Limitations and Handling of Data

  • Pre-Aggregated Data Required: This module does not perform any data aggregation, so all data must be pre-aggregated before being passed in for plotting.
  • Grouped Histograms: If group_col is provided, the data will be pivoted so that each unique value in group_col becomes a separate histogram. Otherwise, a single histogram is plotted.
  • Series Support: The module can also handle pandas Series, though group_col cannot be provided when plotting a Series.

Additional Features

  • Outlier-Preserving Clipping: clip_range=(lower, upper) clamps values outside the bounds to the nearest boundary so the edge bins absorb the outlier mass. This differs from matplotlib's native range, which drops out-of-range values entirely. The two are mutually exclusive.
  • Legend Customization: For multiple histograms, you can add legends, including the option to move the legend outside the plot for clarity.

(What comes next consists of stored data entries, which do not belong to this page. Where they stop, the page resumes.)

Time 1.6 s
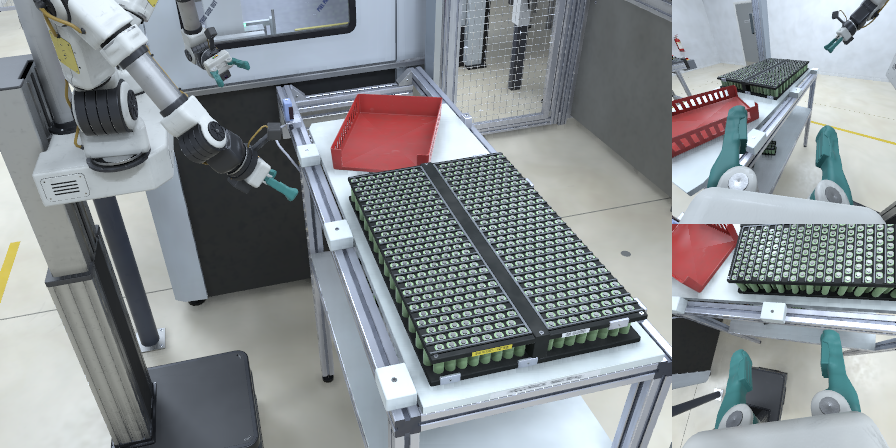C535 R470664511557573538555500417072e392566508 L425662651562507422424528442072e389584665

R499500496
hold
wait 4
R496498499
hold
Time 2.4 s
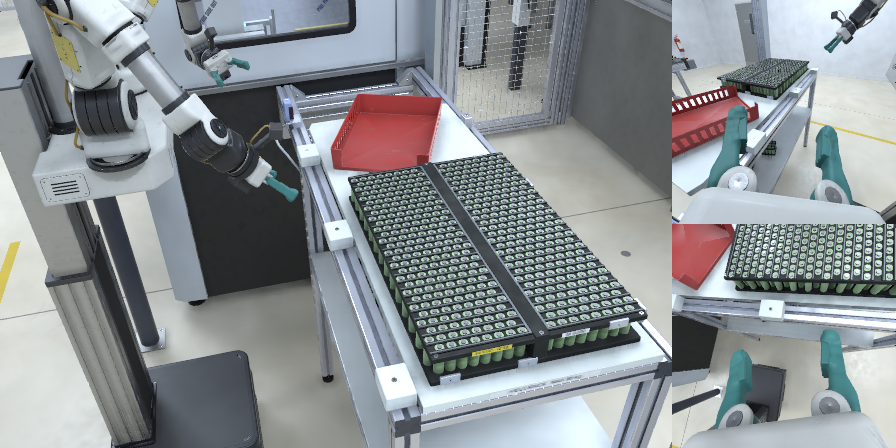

plot(df, value_col=None, group_col=None, title=None, eyebrow=None, subtitle=None, x_label=None, y_label=None, legend_title=None, ax=None, source_text=None, move_legend_outside=False, clip_range=None, use_hatch=False, **kwargs)

Plots a histogram of value_col, optionally split by group_col.

Parameters:

Name Type Description Default
df DataFrame | Series

The dataframe (or series) to plot.

required
value_col str or list of str

The column(s) to plot. Can be a list of columns for multiple histograms.

None
group_col str

The column used to define different histograms.

None
title str

The title of the plot.

None
eyebrow str

Small uppercase label rendered above the title. Defaults to None.

None
subtitle str

Supporting copy rendered below the title. Defaults to None.

None
x_label str

The x-axis label.

None
y_label str

The y-axis label.

None
legend_title str

The title of the legend.

None
ax Axes

Matplotlib axes object to plot on.

None
source_text str

The source text to add to the plot.

None
move_legend_outside bool

Move the legend outside the plot.

False
clip_range tuple[float | None, float | None]

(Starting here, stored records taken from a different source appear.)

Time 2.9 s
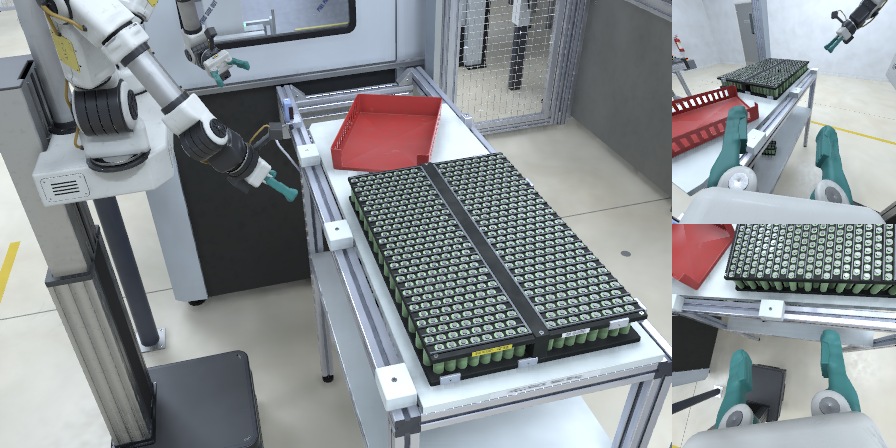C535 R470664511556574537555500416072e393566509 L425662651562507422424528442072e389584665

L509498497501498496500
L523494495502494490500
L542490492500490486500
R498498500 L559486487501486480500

(lower, upper) bounds that clamp out-of-range values to the nearest boundary so they pile up at the edge bins. Pass None on either side for one-sided clipping. Mutually exclusive with matplotlib's range kwarg, which drops out-of-range values instead.

None
use_hatch bool

Whether to use hatching for the bars.

False
**kwargs Any

Additional keyword arguments for Pandas' plot function.

{}

Returns:

Name Type Description
SubplotBase SubplotBase

The matplotlib axes object.

Raises:

Type Description
ValueError

If both clip_range and matplotlib's range kwarg are specified; if clip_range is not a 2-tuple or has lower greater than upper; or if value_col is a list and group_col is also provided.

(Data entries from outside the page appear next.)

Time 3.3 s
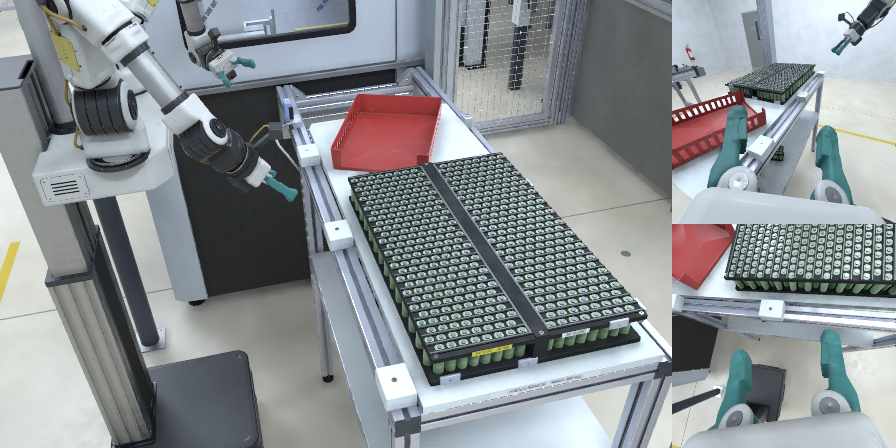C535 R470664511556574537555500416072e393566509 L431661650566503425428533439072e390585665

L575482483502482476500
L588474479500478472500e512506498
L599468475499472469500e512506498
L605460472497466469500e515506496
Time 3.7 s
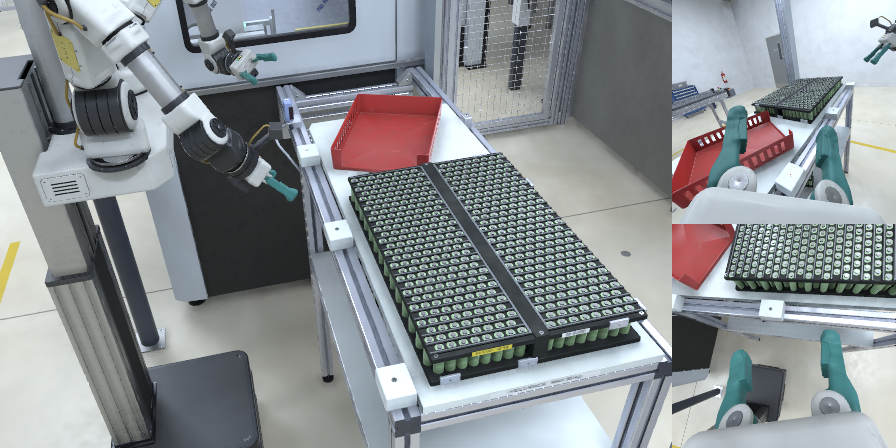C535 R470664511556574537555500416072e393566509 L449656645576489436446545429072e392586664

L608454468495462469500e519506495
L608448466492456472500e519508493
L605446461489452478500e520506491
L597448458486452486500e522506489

Source code in openretailscience/plots/histogram.py
def plot(
    df: pd.DataFrame | pd.Series,
    value_col: str | list[str] | None = None,
    group_col: str | None = None,
    title: str | None = None,
    eyebrow: str | None = None,
    subtitle: str | None = None,
    x_label: str | None = None,
    y_label: str | None = None,
    legend_title: str | None = None,
    ax: Axes | None = None,
    source_text: str | None = None,
    move_legend_outside: bool = False,
    clip_range: tuple[float | None, float | None] | None = None,
    use_hatch: bool = False,
    **kwargs: Any,  # noqa: ANN401
) -> SubplotBase:
    """Plots a histogram of `value_col`, optionally split by `group_col`.

    Args:
        df (pd.DataFrame | pd.Series): The dataframe (or series) to plot.
        value_col (str or list of str, optional): The column(s) to plot.
            Can be a list of columns for multiple histograms.
        group_col (str, optional): The column used to define different histograms.
        title (str, optional): The title of the plot.
        eyebrow (str, optional): Small uppercase label rendered above the title. Defaults to None.
        subtitle (str, optional): Supporting copy rendered below the title. Defaults to None.
        x_label (str, optional): The x-axis label.
        y_label (str, optional): The y-axis label.
        legend_title (str, optional): The title of the legend.
        ax (Axes, optional): Matplotlib axes object to plot on.
        source_text (str, optional): The source text to add to the plot.
        move_legend_outside (bool, optional): Move the legend outside the plot.
        clip_range (tuple[float | None, float | None], optional): `(lower, upper)` bounds that clamp out-of-range
            values to the nearest boundary so they pile up at the edge bins. Pass `None` on either side for
            one-sided clipping. Mutually exclusive with matplotlib's `range` kwarg, which drops out-of-range
            values instead.
        use_hatch (bool, optional): Whether to use hatching for the bars.
        **kwargs: Additional keyword arguments for Pandas' `plot` function.

    Returns:
        SubplotBase: The matplotlib axes object.

    Raises:
        ValueError: If both `clip_range` and matplotlib's `range` kwarg are specified; if `clip_range` is not a
            2-tuple or has lower greater than upper; or if `value_col` is a list and `group_col` is also provided.
    """
    if isinstance(value_col, list) and group_col is not None:
        raise ValueError("`value_col` cannot be a list when `group_col` is provided. Please choose one or the other.")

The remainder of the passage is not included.